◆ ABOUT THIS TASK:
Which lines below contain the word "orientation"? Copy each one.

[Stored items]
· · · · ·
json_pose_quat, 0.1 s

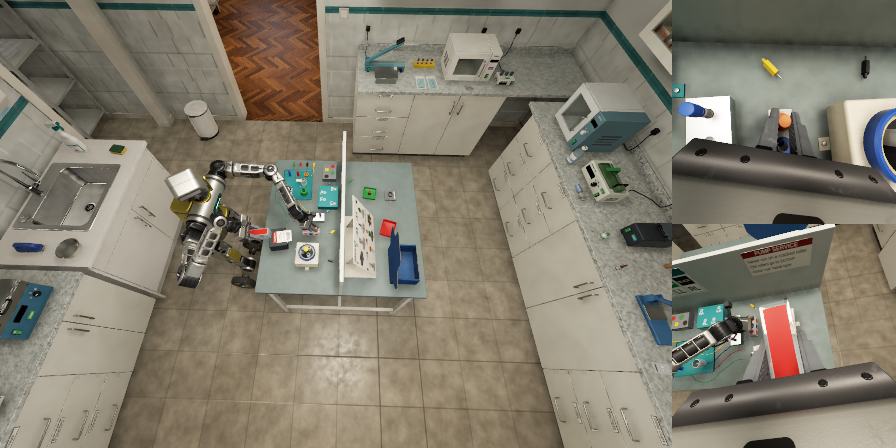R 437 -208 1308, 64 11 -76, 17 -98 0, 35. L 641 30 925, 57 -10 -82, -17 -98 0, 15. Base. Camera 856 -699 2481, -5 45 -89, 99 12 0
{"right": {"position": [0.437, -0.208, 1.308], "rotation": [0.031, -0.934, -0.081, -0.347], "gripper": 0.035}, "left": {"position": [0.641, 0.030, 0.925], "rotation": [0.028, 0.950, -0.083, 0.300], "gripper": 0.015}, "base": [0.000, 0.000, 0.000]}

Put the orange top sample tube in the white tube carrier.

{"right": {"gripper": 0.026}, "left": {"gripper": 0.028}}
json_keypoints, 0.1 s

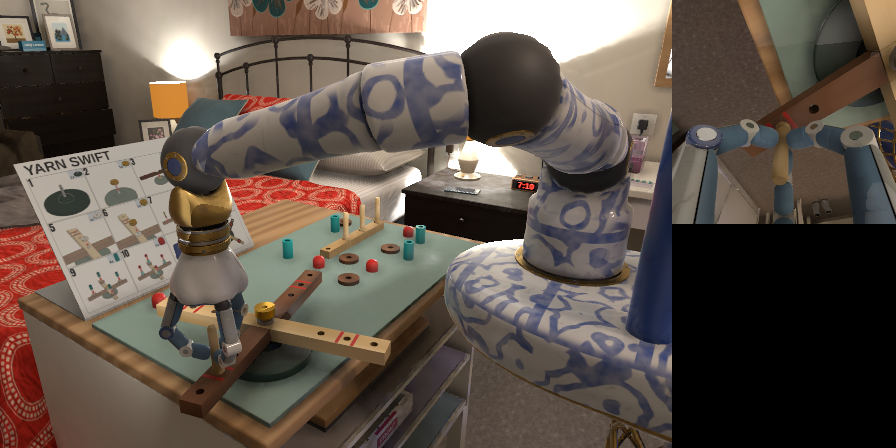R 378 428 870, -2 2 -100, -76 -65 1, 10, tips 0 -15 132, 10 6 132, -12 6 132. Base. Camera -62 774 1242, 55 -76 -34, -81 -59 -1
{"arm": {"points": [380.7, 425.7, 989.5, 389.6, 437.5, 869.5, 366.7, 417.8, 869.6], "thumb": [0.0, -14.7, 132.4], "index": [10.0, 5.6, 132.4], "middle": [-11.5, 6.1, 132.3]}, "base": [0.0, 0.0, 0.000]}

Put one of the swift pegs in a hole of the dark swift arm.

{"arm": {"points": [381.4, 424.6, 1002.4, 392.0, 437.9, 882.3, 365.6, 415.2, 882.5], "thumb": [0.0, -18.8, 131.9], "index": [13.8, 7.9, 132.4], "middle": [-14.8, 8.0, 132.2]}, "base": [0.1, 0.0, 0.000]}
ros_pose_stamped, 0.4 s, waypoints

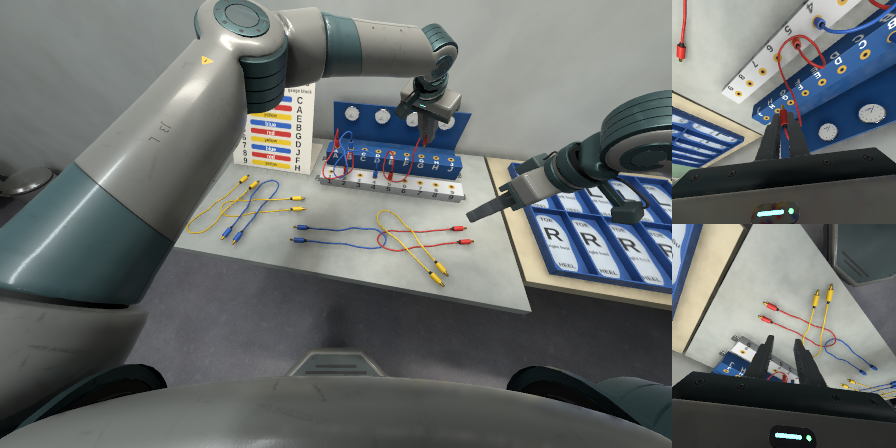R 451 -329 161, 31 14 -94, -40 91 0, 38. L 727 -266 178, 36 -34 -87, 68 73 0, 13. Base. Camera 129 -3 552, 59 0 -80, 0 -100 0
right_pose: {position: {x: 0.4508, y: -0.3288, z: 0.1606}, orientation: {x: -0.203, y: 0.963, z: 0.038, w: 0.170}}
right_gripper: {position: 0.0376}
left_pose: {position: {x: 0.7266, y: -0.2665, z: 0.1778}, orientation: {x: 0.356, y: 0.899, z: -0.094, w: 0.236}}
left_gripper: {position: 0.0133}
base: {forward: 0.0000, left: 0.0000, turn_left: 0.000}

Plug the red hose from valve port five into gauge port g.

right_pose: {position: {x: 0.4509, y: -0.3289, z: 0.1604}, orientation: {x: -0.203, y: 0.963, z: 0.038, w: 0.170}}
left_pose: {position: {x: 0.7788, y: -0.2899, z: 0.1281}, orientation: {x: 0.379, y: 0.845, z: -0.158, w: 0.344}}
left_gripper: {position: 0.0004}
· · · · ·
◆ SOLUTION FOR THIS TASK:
right_pose: {position: {x: 0.4508, y: -0.3288, z: 0.1606}, orientation: {x: -0.203, y: 0.963, z: 0.038, w: 0.170}}
left_pose: {position: {x: 0.7266, y: -0.2665, z: 0.1778}, orientation: {x: 0.356, y: 0.899, z: -0.094, w: 0.236}}
right_pose: {position: {x: 0.4509, y: -0.3289, z: 0.1604}, orientation: {x: -0.203, y: 0.963, z: 0.038, w: 0.170}}
left_pose: {position: {x: 0.7788, y: -0.2899, z: 0.1281}, orientation: {x: 0.379, y: 0.845, z: -0.158, w: 0.344}}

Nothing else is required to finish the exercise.